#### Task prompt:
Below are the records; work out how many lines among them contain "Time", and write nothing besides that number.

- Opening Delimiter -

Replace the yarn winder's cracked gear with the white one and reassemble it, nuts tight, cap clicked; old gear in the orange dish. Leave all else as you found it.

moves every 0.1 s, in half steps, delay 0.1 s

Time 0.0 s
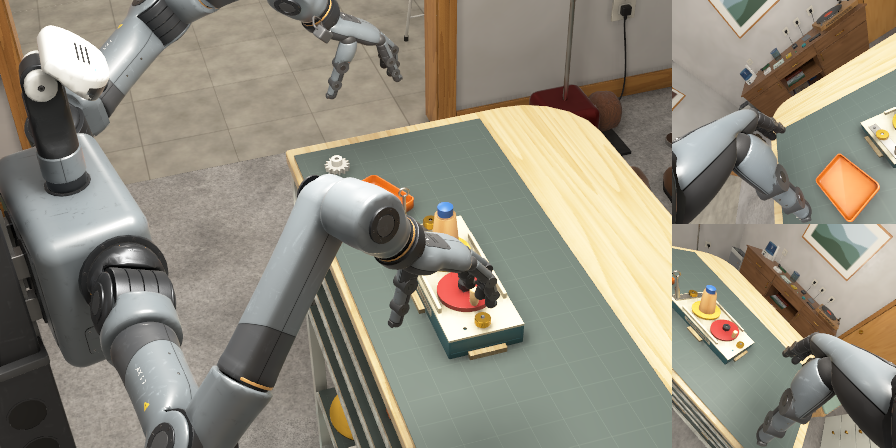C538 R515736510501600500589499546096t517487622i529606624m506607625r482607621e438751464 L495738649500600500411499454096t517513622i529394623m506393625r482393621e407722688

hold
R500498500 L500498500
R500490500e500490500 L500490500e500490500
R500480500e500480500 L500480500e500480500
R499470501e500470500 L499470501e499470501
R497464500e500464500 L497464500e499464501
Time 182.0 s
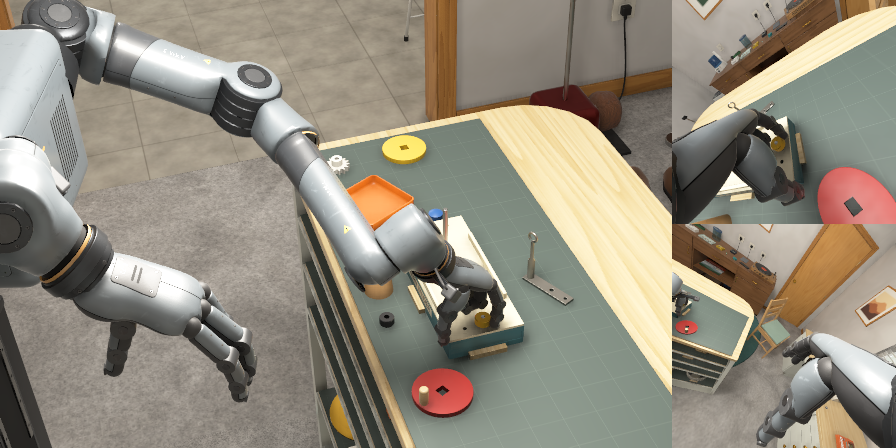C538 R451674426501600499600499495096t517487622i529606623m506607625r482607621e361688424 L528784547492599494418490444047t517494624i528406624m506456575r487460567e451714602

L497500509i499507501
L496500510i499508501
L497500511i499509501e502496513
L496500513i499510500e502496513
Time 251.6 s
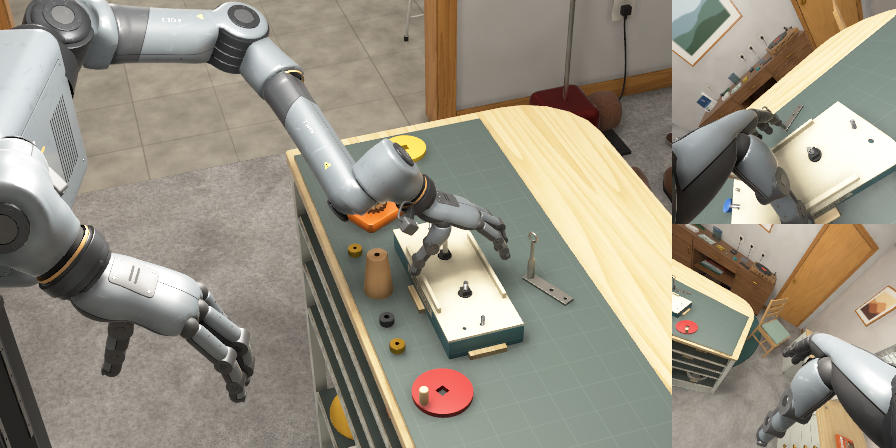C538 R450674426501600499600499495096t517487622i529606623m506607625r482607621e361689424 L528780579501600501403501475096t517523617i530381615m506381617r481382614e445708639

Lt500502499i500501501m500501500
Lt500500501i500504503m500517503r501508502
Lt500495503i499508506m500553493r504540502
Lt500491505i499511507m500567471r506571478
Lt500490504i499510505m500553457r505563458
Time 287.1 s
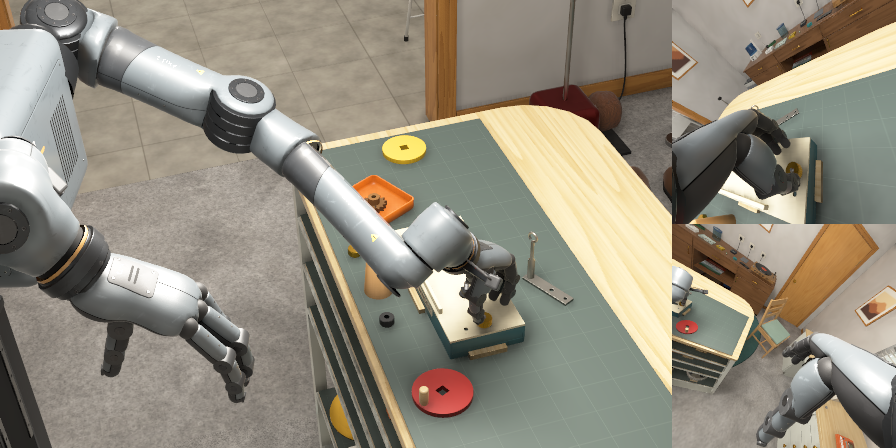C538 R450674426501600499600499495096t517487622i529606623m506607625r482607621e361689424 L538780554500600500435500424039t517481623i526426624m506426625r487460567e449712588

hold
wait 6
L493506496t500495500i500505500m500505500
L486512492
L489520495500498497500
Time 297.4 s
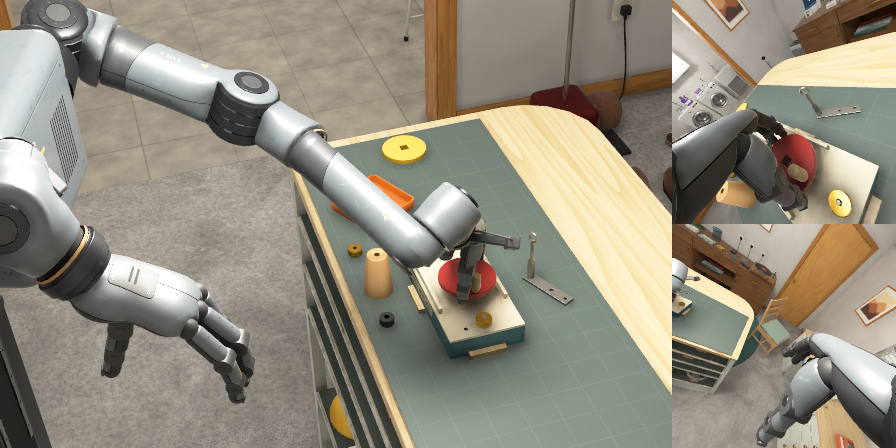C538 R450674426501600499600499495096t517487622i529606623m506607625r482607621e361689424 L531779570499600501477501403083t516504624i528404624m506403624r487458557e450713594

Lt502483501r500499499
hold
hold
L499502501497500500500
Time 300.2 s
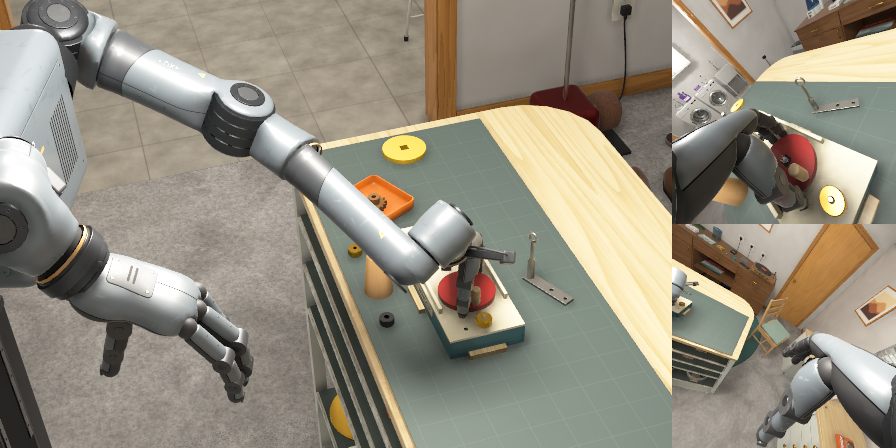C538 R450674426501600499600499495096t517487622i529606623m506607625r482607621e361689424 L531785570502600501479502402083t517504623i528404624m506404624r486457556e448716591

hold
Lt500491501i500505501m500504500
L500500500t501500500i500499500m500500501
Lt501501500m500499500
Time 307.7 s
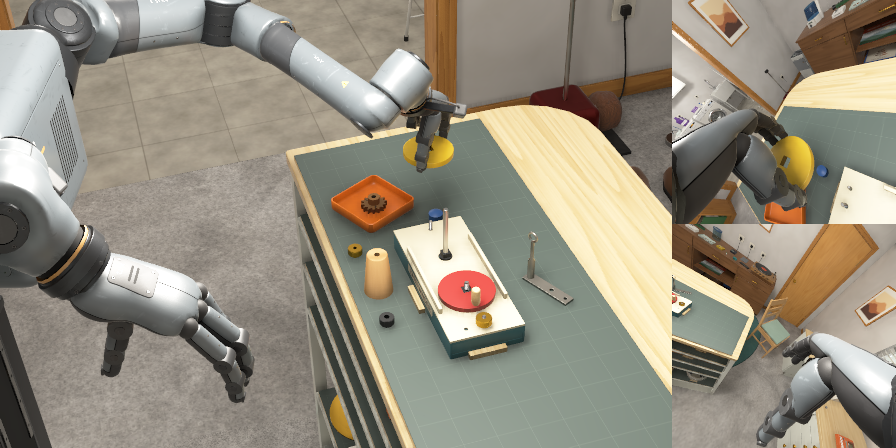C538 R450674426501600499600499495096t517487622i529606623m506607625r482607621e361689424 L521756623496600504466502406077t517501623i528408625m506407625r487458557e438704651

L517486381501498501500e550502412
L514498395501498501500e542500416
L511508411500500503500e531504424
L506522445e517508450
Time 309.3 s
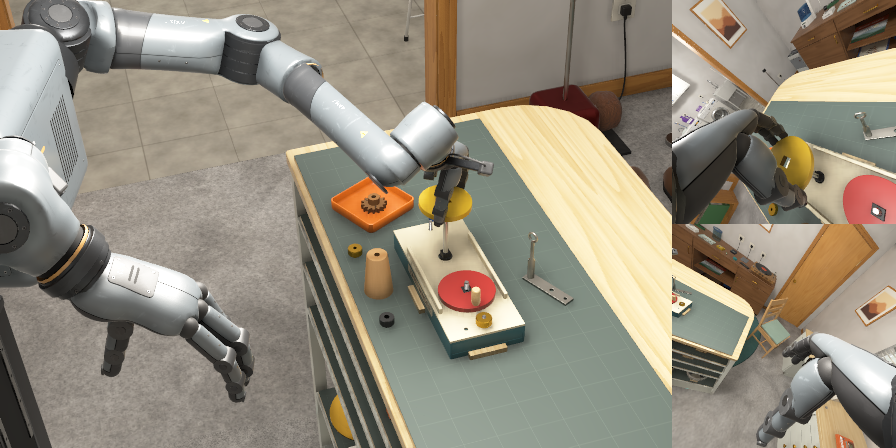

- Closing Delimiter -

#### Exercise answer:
8